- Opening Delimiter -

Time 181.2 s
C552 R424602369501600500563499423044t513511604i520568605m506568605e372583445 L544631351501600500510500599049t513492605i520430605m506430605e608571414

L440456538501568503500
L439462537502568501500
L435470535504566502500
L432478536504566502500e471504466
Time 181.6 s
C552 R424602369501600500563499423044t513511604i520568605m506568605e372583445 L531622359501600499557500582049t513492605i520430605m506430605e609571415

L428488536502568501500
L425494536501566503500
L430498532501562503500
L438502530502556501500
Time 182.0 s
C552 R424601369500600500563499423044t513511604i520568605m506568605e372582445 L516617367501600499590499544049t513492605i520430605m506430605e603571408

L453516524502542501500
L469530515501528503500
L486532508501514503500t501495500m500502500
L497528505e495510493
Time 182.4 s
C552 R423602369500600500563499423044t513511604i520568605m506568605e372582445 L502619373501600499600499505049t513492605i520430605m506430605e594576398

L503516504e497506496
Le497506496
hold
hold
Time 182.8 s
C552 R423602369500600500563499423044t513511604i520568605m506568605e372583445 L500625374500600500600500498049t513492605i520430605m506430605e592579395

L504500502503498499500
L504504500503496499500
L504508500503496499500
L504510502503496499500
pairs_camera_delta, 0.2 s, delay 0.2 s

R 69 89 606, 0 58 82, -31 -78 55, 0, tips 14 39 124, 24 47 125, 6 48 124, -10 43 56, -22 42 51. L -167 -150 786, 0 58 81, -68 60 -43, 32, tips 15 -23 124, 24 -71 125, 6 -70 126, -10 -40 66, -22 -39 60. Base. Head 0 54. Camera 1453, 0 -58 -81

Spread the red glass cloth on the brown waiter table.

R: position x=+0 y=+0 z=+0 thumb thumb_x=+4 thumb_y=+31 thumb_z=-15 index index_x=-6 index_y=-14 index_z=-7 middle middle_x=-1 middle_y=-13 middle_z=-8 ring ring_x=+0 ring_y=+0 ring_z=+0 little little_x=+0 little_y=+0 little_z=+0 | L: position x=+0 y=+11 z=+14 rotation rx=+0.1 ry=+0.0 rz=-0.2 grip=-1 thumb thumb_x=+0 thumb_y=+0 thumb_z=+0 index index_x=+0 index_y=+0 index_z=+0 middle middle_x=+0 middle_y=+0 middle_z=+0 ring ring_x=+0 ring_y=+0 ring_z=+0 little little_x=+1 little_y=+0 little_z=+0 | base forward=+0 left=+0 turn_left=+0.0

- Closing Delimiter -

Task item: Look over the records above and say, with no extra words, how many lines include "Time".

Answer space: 5